\(F\) = \(\frac{GMm}{d^2}\)

Parametric form for $x^2 + y^2 = 1^2$ is $(\cos \theta, \sin \theta).$

$\tan \phi$ = $\displaystyle \frac{\sin \theta}{2 - \cos \theta}$ {$\phi$ is an angle at (2, 0)}

$\implies \cos \phi$ = $\displaystyle \frac{2 - \cos \theta}{\sqrt{5 - 4 \cos \theta}}$

D = $\sqrt{(\cos \theta - 2)^2 + (\sin \theta - 0)^2}$ = $\sqrt{5 - 4 \cos \theta}$

Therefore, D $\cos \phi$ = d = 2 - $\cos \theta$

$\overline{d} = \displaystyle \frac{1}{\pi} \int_0^{\pi} (2 - \cos \theta) d \theta$ = $\displaystyle \frac{1}{\pi} [2 \theta - \sin \theta]_0^{\pi} = 2$

There is nothing wrong with center of gravity to have an average distance of 2 from (0, 0) to (2, 0).
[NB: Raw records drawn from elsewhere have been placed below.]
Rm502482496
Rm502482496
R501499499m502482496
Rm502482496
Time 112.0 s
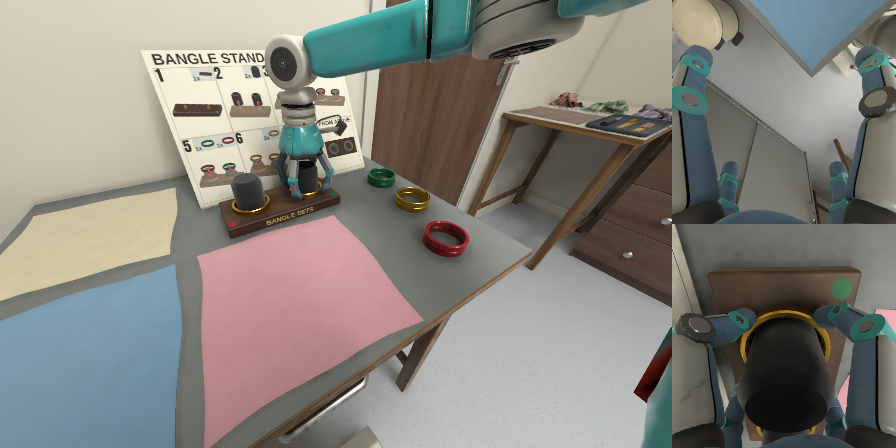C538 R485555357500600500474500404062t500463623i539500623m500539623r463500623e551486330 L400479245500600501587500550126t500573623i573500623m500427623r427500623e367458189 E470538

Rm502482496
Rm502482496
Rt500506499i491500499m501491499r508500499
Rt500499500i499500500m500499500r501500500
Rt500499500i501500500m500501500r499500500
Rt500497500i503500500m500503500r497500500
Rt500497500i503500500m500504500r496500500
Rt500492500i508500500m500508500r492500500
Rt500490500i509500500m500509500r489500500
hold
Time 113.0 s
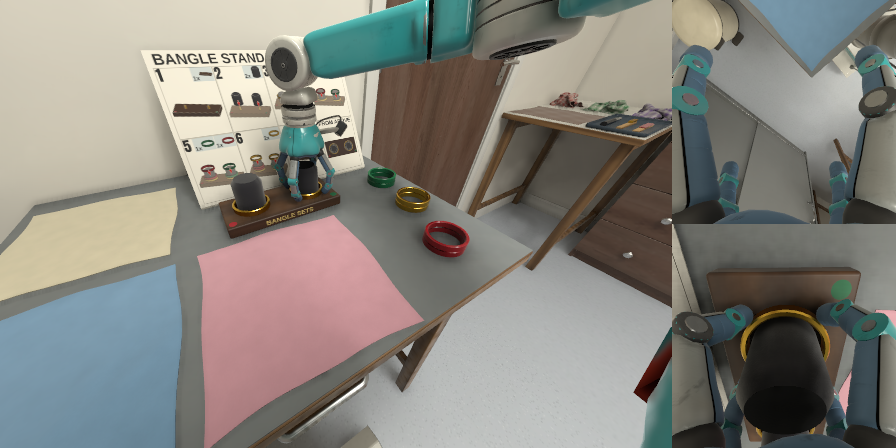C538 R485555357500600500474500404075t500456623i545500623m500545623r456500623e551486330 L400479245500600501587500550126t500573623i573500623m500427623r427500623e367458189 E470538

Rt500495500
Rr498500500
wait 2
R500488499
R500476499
$F$ = $G m$ $\displaystyle \frac{1}{2 \pi}$ $\displaystyle \int_{-\pi}^{\pi} \frac{d M}{d \theta} \frac{d \theta}{d^2}$

$\implies F = G m \frac{d M}{d \theta} \frac{1}{2 \pi}$ $\displaystyle \int_{-\pi}^{\pi} \frac{d \theta}{d^2}$ = $G m$ $\frac{d M}{d \theta} \frac{1}{\pi}$ $\displaystyle \int_{0}^{\pi} \frac{d \theta}{(2 - \cos \theta)^2}$ = $G m$ $\frac{d M}{d \theta} \frac{1}{\pi}$ [1.20919957615588]

$\implies F = G m$ $\frac{d M}{d \theta} {2 \pi}$ [0.061258766157963] = $G m M [0.061258766157963]$ = $\displaystyle \frac{G M m}{4.04032106126624^2}$

I am facing a little bit of confusion until here. It seems that point mass of M to m which takes d = 2 becomes d = 4.04 for scattered mass of M to m. Cancellation of vertical forces is caused by similarity between two hemispheres. Although I am not sure whether a stronger force or a weaker force suppose to act, the point is the fate of average distance is not equivalent to the fate of inverse square law.

Please help to get the correct equivalent of effective distance which may not be 4.04 as described above.